Dormer doesn’t regret not studying history at university (“I would 100% still have ended up doing this”); she enjoys bringing the subject to viewers in dramatic form. Both The Hunger Games and Game of Thrones, though fantasy, have some basis in the modern world – violence, prejudice, tyranny, power struggles – providing escapism that’s grounded in reality. “It’s just good storytelling: that’s how I process and deal with what’s going on in the world.” Game of Thrones, in particular, is much loved by politicians: Dormer once went to a dinner in Washington DC and was surprised to find how many there watched the show. Dormer met David Cameron at an event when he was in power and it was the first thing he told her. Another famous fan is Stormzy, who approached her at last month’s GQ awards: “I was like, my God, that’s so crazy, that Stormzy is coming up and asking me for the selfie – that’s so the wrong way round,” she beams.

After five seasons on the show, she has returned to the sofa to watch it like a fan again. “It is a cathartic escape for us all, isn’t it, good old GoT? It goes back to what you and I were saying about what’s happening in the world. The unpredictability of Game of Thrones is definitely reflective of the last handful of years.” On that note, as someone who has played the partner of several powerful, slightly unhinged men – Henry VIII, the tyrannical king Joffrey – how does she think Melania Trump is doing as first lady? She smiles, sphinx-like, and cocks her head to one side. “Oh, I’m not going to comment on that, Kathryn,” she says quietly. I try again – does Joffrey remind her of any politicians? – but she’s far too shrewd to fall for it.

I change tack and go for something that should be less inflammatory: her haircut in The Hunger Games, where she shaved one side of her head for her role as rebel warrior Cressida. She speaks of how liberating it is as an actor to assume new identities, although she did get treated differently in the street. She starts to say “To me, feminism…” but the word makes her pause, instigating another train of thought. “Being an equalist, or egalitarian, whatever semantics you want to get into… I was in Tanzania a few weeks ago with Plan International, who are supporting an advocacy group to ban child marriage, and I think sometimes western women take certain things for granted.
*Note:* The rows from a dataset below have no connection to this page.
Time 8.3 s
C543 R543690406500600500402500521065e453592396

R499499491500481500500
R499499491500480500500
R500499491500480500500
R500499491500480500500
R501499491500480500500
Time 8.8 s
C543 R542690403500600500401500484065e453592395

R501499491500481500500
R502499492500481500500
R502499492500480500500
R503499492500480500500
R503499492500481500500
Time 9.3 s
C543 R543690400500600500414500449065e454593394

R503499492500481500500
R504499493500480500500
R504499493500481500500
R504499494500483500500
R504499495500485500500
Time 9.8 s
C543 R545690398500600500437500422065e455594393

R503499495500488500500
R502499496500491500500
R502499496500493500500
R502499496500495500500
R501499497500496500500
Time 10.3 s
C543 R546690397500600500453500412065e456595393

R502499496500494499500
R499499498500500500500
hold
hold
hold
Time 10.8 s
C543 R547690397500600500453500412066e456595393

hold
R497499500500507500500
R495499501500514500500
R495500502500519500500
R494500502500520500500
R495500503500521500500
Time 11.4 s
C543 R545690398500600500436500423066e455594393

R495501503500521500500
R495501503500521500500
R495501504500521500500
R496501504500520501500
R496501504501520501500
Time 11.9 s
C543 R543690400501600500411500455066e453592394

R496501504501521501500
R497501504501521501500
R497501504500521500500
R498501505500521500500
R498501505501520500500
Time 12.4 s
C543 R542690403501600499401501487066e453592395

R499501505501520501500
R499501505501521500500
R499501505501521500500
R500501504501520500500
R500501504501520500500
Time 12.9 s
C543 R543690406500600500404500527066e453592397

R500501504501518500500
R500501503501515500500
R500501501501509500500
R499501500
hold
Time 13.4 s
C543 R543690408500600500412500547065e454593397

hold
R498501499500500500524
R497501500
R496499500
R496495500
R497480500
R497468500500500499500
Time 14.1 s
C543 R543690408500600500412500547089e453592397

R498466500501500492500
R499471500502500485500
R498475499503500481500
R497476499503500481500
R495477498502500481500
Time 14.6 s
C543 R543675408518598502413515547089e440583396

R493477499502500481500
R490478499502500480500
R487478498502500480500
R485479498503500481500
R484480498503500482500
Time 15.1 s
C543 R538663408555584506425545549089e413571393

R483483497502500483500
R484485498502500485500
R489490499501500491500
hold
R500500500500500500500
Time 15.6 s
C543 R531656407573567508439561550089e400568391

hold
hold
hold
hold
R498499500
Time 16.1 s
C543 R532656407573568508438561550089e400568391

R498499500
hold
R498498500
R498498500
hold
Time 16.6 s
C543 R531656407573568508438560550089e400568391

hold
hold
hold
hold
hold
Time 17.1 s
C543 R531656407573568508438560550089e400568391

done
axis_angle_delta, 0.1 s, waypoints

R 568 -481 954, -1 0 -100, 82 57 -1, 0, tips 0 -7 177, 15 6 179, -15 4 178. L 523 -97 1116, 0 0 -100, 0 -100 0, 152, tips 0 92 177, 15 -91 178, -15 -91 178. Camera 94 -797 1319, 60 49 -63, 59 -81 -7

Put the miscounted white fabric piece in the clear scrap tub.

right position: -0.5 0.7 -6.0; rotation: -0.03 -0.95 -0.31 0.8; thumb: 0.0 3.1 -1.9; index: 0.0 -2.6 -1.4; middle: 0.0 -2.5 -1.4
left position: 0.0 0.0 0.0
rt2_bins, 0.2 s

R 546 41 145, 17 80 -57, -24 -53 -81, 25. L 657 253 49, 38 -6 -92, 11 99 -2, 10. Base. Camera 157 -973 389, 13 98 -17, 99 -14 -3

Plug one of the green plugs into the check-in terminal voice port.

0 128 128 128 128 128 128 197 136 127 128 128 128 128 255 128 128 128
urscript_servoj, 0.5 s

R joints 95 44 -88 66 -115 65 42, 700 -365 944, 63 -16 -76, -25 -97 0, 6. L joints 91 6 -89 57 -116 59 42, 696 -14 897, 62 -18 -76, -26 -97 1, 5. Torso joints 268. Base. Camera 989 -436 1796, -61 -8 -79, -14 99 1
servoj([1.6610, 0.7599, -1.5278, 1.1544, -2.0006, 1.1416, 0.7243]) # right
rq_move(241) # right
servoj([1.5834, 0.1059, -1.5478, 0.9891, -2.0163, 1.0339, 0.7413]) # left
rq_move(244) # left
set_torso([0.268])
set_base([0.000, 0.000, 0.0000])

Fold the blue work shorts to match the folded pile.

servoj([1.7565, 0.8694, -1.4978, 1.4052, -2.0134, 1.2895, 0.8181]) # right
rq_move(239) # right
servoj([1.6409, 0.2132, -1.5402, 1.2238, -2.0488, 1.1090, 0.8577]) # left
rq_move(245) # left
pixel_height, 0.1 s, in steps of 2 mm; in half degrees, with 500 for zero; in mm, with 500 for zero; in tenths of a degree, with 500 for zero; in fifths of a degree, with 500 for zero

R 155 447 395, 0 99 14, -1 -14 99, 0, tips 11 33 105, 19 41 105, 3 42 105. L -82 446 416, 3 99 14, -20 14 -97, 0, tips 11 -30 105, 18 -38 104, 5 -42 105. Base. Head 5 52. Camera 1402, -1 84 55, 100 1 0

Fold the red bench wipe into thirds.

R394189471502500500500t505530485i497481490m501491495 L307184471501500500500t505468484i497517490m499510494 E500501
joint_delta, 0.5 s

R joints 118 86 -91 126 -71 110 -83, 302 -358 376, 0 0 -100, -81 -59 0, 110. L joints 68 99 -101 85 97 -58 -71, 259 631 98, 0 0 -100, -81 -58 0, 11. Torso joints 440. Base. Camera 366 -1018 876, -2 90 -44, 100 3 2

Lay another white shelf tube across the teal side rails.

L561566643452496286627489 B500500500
Sitting next to little girls in Africa who literally belong to their father or husband, really made me realise there are so many places where the basics are still not won.”

She returns to the question. “We are too aesthetically obsessed, defining people by how they look, or choices they’ve made.” She suddenly looks exhausted. “We should all support each other more often, and stop looking at ‘Where did you go to university?’, ‘How many kids have you got?’, ‘How high are your heels?’, ‘Are you on social media?’” She takes a deep breath. “It took us a bloody long time to get this far, so can we get our priorities in order? Sorry, there you are, if you wanted a feminist rant, there it was.” It’s not over. “And embrace the men. We need to support our male feminist support, not berate them. Let’s all start looking after each other.”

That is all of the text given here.